I am realizing I am kind of a noob when it comes to getting maximum performance with modern laptops.
 
https://www.cpu-monkey.com/en/cpu-intel_core_i5_1035g1-937
https://www.techpowerup.com/forums/threads/post-your-cinebench-r23-score.213237/

I know this laptop is bottom of the barrel. It was purchased before I started at the company. I am just trying to get it to run as fast as possible.
notice how neither of those are using your laptop model?

the second shows:
1640024345076.png

isnt even close to your "4000+"...

if we're using rando internet "benchmarks", the G4 version is over 4000, G1's seem to be ~3300...
1640024806229.png

https://gadgetversus.com/processor/intel-core-i5-1035g1-cinebench-r23/

your laptop is running as designed, kinda poorly.


I know this laptop is bottom of the barrel
I am realizing I am kind of a noob when it comes to getting maximum performance with modern laptops.
bottom of the barrel =/= maximum performance.
 
I was using the benchmarks for an idea of what to shoot for.
I certainly did not expect to get 4k, but I was hoping for something over 3k.

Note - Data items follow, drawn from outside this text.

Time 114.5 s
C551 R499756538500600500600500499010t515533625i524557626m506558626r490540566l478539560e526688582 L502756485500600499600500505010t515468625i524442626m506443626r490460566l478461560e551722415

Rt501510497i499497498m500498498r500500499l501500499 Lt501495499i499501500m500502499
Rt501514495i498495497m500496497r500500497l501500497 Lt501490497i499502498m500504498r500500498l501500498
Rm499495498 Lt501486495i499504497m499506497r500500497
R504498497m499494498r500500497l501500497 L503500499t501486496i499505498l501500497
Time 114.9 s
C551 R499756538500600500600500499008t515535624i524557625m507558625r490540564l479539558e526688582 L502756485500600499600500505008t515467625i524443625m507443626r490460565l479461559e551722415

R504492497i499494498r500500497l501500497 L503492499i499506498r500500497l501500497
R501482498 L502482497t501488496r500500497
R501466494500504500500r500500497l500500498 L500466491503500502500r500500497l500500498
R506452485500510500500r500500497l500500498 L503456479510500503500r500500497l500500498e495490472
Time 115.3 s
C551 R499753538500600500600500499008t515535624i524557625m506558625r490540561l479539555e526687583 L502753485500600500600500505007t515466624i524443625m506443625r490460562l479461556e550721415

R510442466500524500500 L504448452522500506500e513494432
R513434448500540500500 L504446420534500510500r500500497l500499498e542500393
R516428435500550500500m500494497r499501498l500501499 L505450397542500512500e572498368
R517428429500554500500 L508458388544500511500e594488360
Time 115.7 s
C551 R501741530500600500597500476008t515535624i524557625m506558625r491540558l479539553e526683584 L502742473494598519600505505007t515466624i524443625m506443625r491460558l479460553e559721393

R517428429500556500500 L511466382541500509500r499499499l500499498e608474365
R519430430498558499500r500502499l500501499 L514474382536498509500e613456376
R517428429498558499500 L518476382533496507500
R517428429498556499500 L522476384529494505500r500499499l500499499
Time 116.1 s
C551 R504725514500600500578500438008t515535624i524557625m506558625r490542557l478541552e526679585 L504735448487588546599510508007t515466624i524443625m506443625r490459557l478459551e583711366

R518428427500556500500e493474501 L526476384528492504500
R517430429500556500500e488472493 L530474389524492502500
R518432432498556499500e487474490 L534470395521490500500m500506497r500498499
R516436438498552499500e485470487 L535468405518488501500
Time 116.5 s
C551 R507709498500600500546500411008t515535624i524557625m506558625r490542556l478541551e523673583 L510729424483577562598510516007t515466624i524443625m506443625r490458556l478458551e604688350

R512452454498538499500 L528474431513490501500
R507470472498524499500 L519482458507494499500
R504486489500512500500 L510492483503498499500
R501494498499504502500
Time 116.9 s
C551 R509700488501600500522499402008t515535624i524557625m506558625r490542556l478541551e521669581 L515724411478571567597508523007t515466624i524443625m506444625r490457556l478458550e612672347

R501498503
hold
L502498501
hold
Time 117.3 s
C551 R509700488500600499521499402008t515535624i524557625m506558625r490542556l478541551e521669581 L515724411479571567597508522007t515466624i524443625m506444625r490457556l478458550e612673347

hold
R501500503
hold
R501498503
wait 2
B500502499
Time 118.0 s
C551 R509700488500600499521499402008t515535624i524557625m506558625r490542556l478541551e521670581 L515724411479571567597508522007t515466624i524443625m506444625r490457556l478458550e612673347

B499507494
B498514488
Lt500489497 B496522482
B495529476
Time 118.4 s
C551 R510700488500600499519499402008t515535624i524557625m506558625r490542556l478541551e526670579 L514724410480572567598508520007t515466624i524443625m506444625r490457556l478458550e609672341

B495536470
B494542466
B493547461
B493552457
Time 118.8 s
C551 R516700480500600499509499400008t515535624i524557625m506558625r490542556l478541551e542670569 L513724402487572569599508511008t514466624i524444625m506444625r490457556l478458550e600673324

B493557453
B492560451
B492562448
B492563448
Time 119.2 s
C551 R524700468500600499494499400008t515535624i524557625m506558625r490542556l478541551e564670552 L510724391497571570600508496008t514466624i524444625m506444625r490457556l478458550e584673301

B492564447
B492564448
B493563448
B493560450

When you are given lemons, you make lemonade.

I have been overclocking & tweaking computers since 386 25mhz (overclocked to 30 or 33mhz - don't remember)
I am always trying to squeeze out every bit of performance that I can get.
Even if it is a bargain basement laptop.
look at the Intel Celeron 300A.....it was cheap but you could make it rock.
 
I was using the benchmarks for an idea of what to shoot for.
I certainly did not expect to get 4k, but I was hoping for something over 3k.

When you are given lemons, you make lemonade.

I have been overclocking & tweaking computers since 386 25mhz (overclocked to 30 or 33mhz - don't remember)
I am always trying to squeeze out every bit of performance that I can get.
Even if it is a bargain basement laptop.
look at the Intel Celeron 300A.....it was cheap but you could make it rock.
well you pick the only one i see that say 4000+ and focused on that.

that also requires sugar, this thing doesnt have any....

cool story bro, why do you think most of us are here.
 
I found that running CB with all applications closed & on high priority help a ton. You could even be adventurous & run it real time but there's a possibility of locking your system up during the benchmark.
 
I found that running CB with all applications closed & on high priority help a ton. You could even be adventurous & run it real time but there's a possibility of locking your system up during the benchmark.
yeah and on a gateway who knows what kind of preloaded crap is on it.